The four most serious threats facing the industry in ascending order are:
4. Power and Availability of Do-It-Yourself Tools
This problem isn't a new one, but its reach continues to expand. Most of the financial and technical barriers to things like publishing, video production and website development have disappeared. This has been the case for many years, and the widespread availability of these tools has raised a generation of marketers who intuitively understands the mechanics of taking and editing photos and videos. I never owned a video camera growing up; my daughter won't know what it's like to be without one. The same is true of web publishing. More and more jobs will assume this knowledge as a baseline, similar to how word processing skills are viewed today.
3. Consumer Control of the Marketing Channels
As content creation becomes easier, consumers are also gaining unprecedented control of what they see and hear. Like I've mentioned before, many consumers are nearly unreachable through traditional mass marketing channels. Not only is there significant segmentation, but digital tools such as DVRs and ad-blocking software enable consumers to nearly eliminate advertising from their lives. And even if the consumer does sit through an ad, their attention is more likely to be split. A recent Nielson survey reported that 40% of U.S. smartphone and tablet owners multitask on their devices while watching TV.

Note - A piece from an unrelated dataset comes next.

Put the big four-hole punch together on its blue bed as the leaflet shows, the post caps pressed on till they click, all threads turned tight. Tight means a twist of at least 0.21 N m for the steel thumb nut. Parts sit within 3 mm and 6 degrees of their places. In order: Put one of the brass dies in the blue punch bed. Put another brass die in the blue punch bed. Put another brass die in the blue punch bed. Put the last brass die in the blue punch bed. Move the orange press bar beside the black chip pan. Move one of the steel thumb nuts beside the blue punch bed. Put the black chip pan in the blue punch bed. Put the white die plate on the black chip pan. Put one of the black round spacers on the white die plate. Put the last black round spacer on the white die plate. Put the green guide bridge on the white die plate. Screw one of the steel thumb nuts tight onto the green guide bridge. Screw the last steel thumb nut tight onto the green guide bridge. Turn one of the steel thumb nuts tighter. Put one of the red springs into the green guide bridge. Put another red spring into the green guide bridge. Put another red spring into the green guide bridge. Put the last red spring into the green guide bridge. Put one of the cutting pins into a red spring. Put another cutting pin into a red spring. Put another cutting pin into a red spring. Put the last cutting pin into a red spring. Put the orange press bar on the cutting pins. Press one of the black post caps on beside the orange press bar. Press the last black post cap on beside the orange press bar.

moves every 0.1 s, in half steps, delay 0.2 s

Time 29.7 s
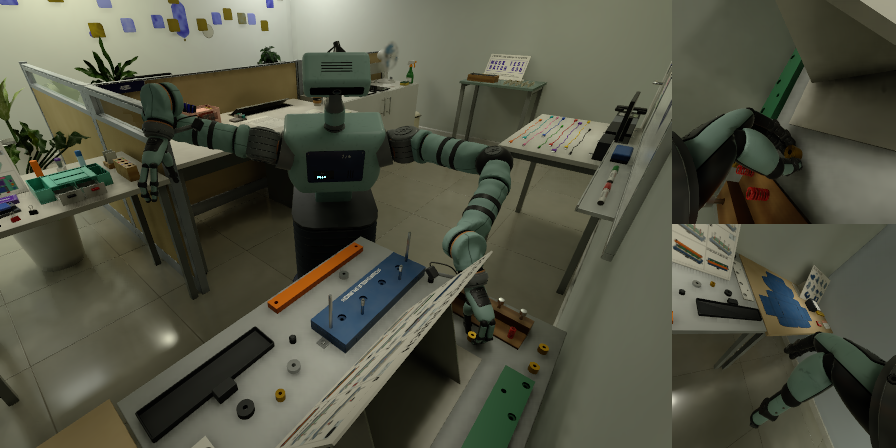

2. Commoditization of Creative Services
As clients and consumers become more empowered, the "world-shrinking" effect of the Internet has increased the competition for agencies dramatically. Agencies no longer compete with a handful of similar companies in their geographic region; they must compete globally. After preaching "differentiation" to clients for years, agencies are finding it hard to offer anything truly special when competing on such a large scale. Because of this, creative services have started to become a commodity, where low price is all that matters.
1. Failing to Evolve With the Changing Marketplace
The ad agency model has remained largely unchanged since the days of Mad Men. There are good historical reasons that the traditional agency is set up with four typical departments: accounts, media, creative and production, but now the industry is struggling to find a model that effectively replaces it. This structured system with checks-and-balances may have worked in previous decades, but it's struggling to meet the demands of today's real-time communications. Many have suggested organizing agencies more like a broadcast newsroom to meet the needs of a significantly shortened publication cycle, but that model comes with it's own difficulties. The only thing that industry experts seem to agree on is that the current model is not viable moving forward.
Where We Go From Here
This picture may seem pretty bleak, but it's important to be realistic. In order to make progress, we need to be honest about reality and not sugarcoat our future viability as an industry. That said, this is actually a very exciting time for advertising agencies. The choices that we make in the next few years will lay the groundwork for a new kind of agency model, one that would be unrecognizable to Don Draper.
At Villing & Company, we're discussing these issues every day, and working on ways to evolve to meet these challenges. We've never really considered ourselves an "ad agency" since we do a lot more than advertising; however, that's becoming even more true as the market environment changes. Very little of what we do these days would be considered "advertising." We're in the marketing communications business, which, these days, is more about public relations, customer service and relationship management. We're meeting the changing needs of our clients through development in the areas of mobile apps, location-based marketing and social media. We provide the words, images and tools that help companies better serve their customers.
The next few years will be challenging, but also exciting. We’d love to hear your thoughts on the future of marketing agencies - the ideal model and how an agency can better serve clients in our new digital world. Feel free to comment on our Facebook page or send us an email.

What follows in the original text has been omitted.